Humans collaborate best through effective communication, during which negotiation, proposals, and suggestions can be conveyed about who is best suited to perform each part of a complex task.
By extension, seamless human-robot collaboration on long-horizon tasks also requires effective communication. For instance, the robot may need to ask the human for help on steps it cannot perform, and the human may prefer to do the sensitive but not the tedious steps.
This demands a communication paradigm that is not one-way, where the human does all the talking by commanding the robot, but bidirectional, where both the human and robot can initiate dialog and proposals to best divide up steps of a complex task.
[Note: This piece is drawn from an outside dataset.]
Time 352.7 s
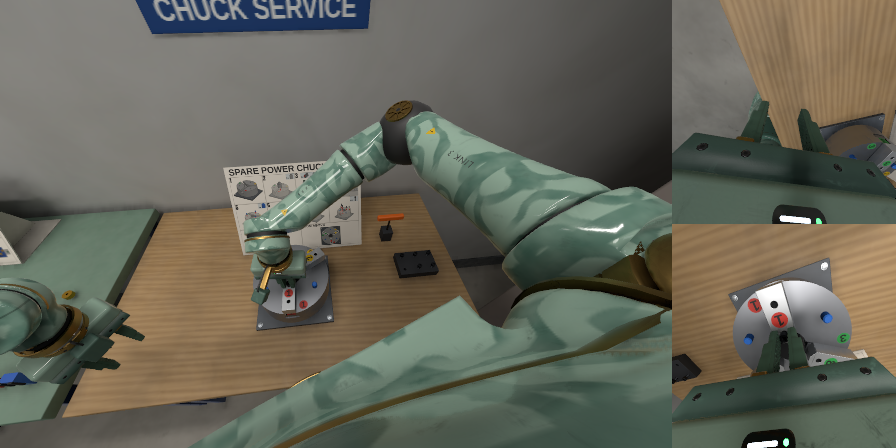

To improve human-robot collaboration, we introduce this mixed-initiative dialog paradigm to a real-world scenario of long-horizon collaborative mobile manipulation. We demonstrate through user studies with 18 unique participants that our system, MICoBot, can collaborate with humans exhibiting a wide spectrum of behaviors and engage in long, 20+ turn dialog exchanges to complete long-horizon tasks as an effective robotic collaborator.
Mixed-initiative dialog is a communication paradigm where both agents (human and robot) are able to ask each other questions, propose ideas, offer suggestions, in addition to responding and negotiating with the other agent.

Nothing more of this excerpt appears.